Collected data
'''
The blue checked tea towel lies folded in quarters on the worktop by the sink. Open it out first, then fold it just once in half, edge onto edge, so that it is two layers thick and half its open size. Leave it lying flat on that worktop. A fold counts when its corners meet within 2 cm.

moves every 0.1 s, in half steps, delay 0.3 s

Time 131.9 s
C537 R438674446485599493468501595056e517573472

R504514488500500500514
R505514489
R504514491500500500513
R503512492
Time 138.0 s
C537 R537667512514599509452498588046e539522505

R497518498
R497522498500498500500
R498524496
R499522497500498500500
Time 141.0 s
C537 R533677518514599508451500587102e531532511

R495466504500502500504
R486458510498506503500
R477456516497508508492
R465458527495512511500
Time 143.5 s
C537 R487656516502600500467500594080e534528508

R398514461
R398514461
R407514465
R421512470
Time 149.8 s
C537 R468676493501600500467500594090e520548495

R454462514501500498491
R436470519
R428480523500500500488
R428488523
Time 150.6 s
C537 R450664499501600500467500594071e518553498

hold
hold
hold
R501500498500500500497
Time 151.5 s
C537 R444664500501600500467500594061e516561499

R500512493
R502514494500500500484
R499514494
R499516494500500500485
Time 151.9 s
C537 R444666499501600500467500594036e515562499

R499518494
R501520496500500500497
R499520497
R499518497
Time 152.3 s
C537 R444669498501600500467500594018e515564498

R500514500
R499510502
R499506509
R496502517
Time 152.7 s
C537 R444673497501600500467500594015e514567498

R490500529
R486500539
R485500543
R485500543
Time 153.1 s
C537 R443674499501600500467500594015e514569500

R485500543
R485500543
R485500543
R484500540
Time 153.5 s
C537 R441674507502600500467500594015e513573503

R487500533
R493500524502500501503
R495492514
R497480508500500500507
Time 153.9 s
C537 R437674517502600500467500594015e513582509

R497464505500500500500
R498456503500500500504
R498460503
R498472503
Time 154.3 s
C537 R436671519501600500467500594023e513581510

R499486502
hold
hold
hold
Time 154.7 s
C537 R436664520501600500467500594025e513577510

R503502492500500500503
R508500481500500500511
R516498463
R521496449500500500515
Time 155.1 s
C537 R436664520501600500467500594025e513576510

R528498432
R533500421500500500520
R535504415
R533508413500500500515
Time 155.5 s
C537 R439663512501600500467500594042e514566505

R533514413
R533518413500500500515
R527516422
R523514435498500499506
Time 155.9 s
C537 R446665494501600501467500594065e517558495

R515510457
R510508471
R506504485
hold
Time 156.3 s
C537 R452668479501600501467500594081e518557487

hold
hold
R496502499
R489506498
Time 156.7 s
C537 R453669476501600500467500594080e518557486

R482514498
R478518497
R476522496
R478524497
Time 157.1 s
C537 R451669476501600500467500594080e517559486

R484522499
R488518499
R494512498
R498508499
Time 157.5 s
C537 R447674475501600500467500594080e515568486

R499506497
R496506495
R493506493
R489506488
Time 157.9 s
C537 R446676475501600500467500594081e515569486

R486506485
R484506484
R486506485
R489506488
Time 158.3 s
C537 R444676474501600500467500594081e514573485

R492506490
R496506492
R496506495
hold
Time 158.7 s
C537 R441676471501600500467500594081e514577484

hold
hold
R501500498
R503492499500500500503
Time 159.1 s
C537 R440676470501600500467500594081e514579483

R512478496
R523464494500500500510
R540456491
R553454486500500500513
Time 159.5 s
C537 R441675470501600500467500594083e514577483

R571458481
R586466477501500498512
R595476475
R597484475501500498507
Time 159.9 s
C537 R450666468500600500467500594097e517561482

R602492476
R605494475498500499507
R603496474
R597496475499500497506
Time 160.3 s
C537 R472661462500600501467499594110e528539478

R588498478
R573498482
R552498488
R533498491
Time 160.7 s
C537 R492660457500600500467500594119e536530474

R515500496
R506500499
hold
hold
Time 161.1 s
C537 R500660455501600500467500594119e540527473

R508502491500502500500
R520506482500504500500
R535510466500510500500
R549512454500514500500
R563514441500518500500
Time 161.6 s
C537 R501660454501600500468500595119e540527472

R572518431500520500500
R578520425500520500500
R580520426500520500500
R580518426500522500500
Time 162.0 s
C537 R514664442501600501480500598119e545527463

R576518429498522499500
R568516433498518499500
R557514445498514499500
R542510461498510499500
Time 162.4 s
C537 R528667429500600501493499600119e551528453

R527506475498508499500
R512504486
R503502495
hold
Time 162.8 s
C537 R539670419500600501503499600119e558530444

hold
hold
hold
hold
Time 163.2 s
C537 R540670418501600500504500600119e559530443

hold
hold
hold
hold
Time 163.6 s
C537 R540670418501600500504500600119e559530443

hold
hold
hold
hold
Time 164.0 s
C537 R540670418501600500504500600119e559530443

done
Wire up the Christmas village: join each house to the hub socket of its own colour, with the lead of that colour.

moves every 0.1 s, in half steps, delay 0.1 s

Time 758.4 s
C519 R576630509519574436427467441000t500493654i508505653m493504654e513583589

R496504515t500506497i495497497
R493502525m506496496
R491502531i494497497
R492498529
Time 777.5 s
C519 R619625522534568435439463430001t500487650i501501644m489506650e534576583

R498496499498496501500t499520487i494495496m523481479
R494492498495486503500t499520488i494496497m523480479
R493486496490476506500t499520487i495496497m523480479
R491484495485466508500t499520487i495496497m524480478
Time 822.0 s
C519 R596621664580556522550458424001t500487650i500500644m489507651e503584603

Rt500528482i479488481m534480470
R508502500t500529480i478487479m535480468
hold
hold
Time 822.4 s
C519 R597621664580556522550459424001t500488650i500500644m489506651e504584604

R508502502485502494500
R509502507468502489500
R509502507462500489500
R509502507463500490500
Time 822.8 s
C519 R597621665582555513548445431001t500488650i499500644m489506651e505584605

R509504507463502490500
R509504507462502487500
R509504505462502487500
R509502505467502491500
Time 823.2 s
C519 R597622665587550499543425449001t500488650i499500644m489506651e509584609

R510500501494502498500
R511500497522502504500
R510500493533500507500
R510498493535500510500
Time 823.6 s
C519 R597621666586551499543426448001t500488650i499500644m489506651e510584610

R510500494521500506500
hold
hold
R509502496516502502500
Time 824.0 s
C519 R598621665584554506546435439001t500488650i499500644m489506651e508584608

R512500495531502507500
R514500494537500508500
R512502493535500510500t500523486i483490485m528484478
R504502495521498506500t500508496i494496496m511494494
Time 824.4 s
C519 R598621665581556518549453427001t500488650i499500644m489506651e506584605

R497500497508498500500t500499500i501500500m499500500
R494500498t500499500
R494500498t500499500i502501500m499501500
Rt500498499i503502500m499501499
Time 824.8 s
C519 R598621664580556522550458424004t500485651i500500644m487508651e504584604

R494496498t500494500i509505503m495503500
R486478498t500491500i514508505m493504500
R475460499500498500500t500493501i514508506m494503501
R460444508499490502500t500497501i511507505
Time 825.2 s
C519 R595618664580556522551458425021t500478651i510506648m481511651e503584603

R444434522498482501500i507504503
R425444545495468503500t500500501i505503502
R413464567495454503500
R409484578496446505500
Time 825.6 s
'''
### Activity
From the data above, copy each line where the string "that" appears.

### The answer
The blue checked tea towel lies folded in quarters on the worktop by the sink. Open it out first, then fold it just once in half, edge onto edge, so that it is two layers thick and half its open size. Leave it lying flat on that worktop. A fold counts when its corners meet within 2 cm.
Wire up the Christmas village: join each house to the hub socket of its own colour, with the lead of that colour.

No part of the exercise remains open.